I forced my attention back to the matter at hand. "I know you," I repeated, getting back into the flow that had already started in me. "You're wearing hundred-dollar underpants and carrying three-thousand-dollar fountain pens."

They laughed. And they squirmed a little. Good.

I said, "You will not relinquish even the smallest detail of your life to mediocrity."

Now they stirred. I am known for talking to my bidders. Cajoling them. Browbeating them, even. At Christie's and Sotheby's they would grumble at what I do. But they value me at Nichols and Gray for these things. And my regulars here know what to expect.

I said, "But there is a space in the rich and wonderful place where you live that is given over to just such a thing, mediocrity. A column in the foyer, a narrow slip of wall between two doors. You know the place. Think about it. Feel bad about it. And here is Pierre-Auguste Renoir, dead for eighty years, the king of the most popular movement in the history of serious art, ready to turn that patch of mediocrity into a glorious vision of corporeal beauty. Lot One-fifty-six. Entitled 'Adorable Naked French Woman with Ample Enough Thighs to Keep Even John Paul Gibbons in One Place.'" And with this I looked directly at John Paul Gibbons, who was in his usual seat to the right side in the second row. He was as famous in the world of these people for his womanizing as for his money. I said, "Start the bidding at forty thousand, John Paul."

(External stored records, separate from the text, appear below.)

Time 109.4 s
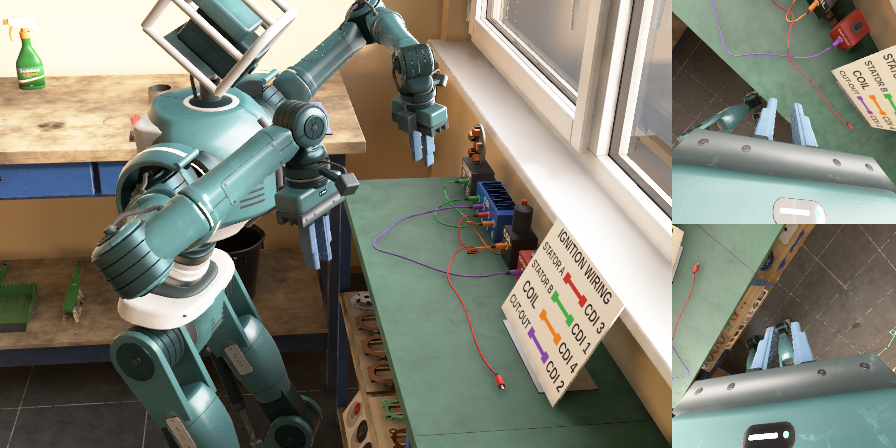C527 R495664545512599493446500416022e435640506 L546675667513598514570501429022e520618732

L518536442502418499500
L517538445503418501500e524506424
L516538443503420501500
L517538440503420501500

He winked at me and waved his bidder's paddle and we were off.

"Forty thousand," I said. "Who'll make it fifty?"

Since John Paul was on my right, I suppose it was only natural for me to scan back to the left to draw out a competing bid. I found myself looking toward the man with the dark eyes. How had I missed this face all morning? And he raised his paddle.

"Fifty thousand…" I cried, and I almost identified him in the way I'd been thinking of him. But I caught myself."… to the gentleman on the left side." I was instantly regretful for having started this the way I had. Was Renoir's pudgy beauty his type?

My auctioneer self swung back to John Paul Gibbons to pull out a further bid, even as thoughts of another, covert self in me raced on.